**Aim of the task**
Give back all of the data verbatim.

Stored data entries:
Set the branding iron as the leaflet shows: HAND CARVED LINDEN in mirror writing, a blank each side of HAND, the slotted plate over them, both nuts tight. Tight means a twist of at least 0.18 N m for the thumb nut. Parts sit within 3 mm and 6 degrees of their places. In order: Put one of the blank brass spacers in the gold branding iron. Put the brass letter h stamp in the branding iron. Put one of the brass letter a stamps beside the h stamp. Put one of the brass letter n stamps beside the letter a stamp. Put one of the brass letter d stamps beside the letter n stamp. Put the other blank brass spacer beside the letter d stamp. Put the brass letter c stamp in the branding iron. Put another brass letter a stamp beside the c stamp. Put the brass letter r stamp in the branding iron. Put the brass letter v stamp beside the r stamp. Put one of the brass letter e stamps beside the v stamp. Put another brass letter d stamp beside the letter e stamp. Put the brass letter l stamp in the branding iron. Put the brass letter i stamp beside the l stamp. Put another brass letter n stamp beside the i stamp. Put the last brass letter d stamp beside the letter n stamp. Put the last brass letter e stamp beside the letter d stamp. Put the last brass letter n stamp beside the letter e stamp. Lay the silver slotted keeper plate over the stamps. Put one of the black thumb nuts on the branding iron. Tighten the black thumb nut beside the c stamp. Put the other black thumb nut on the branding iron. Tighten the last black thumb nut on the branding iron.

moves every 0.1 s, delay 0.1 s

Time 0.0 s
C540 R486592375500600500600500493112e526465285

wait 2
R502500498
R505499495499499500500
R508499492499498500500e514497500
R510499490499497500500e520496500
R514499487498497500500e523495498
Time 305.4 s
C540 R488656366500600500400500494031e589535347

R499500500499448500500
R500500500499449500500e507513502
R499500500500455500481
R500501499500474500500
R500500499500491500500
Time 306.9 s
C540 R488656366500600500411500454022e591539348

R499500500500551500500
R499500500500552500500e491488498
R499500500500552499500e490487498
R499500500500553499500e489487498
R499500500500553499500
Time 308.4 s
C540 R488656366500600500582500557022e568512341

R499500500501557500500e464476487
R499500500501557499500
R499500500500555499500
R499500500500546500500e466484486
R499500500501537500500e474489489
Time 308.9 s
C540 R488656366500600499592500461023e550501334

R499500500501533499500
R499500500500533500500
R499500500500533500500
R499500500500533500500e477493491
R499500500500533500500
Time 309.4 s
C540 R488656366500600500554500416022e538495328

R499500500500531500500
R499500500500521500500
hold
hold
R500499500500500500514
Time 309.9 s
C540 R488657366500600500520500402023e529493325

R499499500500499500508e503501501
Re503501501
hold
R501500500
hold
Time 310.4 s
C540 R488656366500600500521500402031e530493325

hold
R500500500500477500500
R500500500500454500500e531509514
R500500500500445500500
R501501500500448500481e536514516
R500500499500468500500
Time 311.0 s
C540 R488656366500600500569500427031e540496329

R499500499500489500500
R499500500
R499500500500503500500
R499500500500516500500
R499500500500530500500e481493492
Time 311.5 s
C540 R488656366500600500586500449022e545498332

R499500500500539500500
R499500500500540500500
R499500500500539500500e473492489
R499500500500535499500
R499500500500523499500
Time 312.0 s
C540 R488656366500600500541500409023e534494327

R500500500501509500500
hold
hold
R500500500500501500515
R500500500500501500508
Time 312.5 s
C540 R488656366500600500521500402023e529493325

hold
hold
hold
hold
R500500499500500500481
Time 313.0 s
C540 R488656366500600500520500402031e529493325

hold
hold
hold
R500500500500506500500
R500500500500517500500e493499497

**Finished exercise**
Set the branding iron as the leaflet shows: HAND CARVED LINDEN in mirror writing, a blank each side of HAND, the slotted plate over them, both nuts tight. Tight means a twist of at least 0.18 N m for the thumb nut. Parts sit within 3 mm and 6 degrees of their places. In order: Put one of the blank brass spacers in the gold branding iron. Put the brass letter h stamp in the branding iron. Put one of the brass letter a stamps beside the h stamp. Put one of the brass letter n stamps beside the letter a stamp. Put one of the brass letter d stamps beside the letter n stamp. Put the other blank brass spacer beside the letter d stamp. Put the brass letter c stamp in the branding iron. Put another brass letter a stamp beside the c stamp. Put the brass letter r stamp in the branding iron. Put the brass letter v stamp beside the r stamp. Put one of the brass letter e stamps beside the v stamp. Put another brass letter d stamp beside the letter e stamp. Put the brass letter l stamp in the branding iron. Put the brass letter i stamp beside the l stamp. Put another brass letter n stamp beside the i stamp. Put the last brass letter d stamp beside the letter n stamp. Put the last brass letter e stamp beside the letter d stamp. Put the last brass letter n stamp beside the letter e stamp. Lay the silver slotted keeper plate over the stamps. Put one of the black thumb nuts on the branding iron. Tighten the black thumb nut beside the c stamp. Put the other black thumb nut on the branding iron. Tighten the last black thumb nut on the branding iron.

moves every 0.1 s, delay 0.1 s

Time 0.0 s
C540 R486592375500600500600500493112e526465285

wait 2
R502500498
R505499495499499500500
R508499492499498500500e514497500
R510499490499497500500e520496500
R514499487498497500500e523495498
Time 305.4 s
C540 R488656366500600500400500494031e589535347

R499500500499448500500
R500500500499449500500e507513502
R499500500500455500481
R500501499500474500500
R500500499500491500500
Time 306.9 s
C540 R488656366500600500411500454022e591539348

R499500500500551500500
R499500500500552500500e491488498
R499500500500552499500e490487498
R499500500500553499500e489487498
R499500500500553499500
Time 308.4 s
C540 R488656366500600500582500557022e568512341

R499500500501557500500e464476487
R499500500501557499500
R499500500500555499500
R499500500500546500500e466484486
R499500500501537500500e474489489
Time 308.9 s
C540 R488656366500600499592500461023e550501334

R499500500501533499500
R499500500500533500500
R499500500500533500500
R499500500500533500500e477493491
R499500500500533500500
Time 309.4 s
C540 R488656366500600500554500416022e538495328

R499500500500531500500
R499500500500521500500
hold
hold
R500499500500500500514
Time 309.9 s
C540 R488657366500600500520500402023e529493325

R499499500500499500508e503501501
Re503501501
hold
R501500500
hold
Time 310.4 s
C540 R488656366500600500521500402031e530493325

hold
R500500500500477500500
R500500500500454500500e531509514
R500500500500445500500
R501501500500448500481e536514516
R500500499500468500500
Time 311.0 s
C540 R488656366500600500569500427031e540496329

R499500499500489500500
R499500500
R499500500500503500500
R499500500500516500500
R499500500500530500500e481493492
Time 311.5 s
C540 R488656366500600500586500449022e545498332

R499500500500539500500
R499500500500540500500
R499500500500539500500e473492489
R499500500500535499500
R499500500500523499500
Time 312.0 s
C540 R488656366500600500541500409023e534494327

R500500500501509500500
hold
hold
R500500500500501500515
R500500500500501500508
Time 312.5 s
C540 R488656366500600500521500402023e529493325

hold
hold
hold
hold
R500500499500500500481
Time 313.0 s
C540 R488656366500600500520500402031e529493325

hold
hold
hold
R500500500500506500500
R500500500500517500500e493499497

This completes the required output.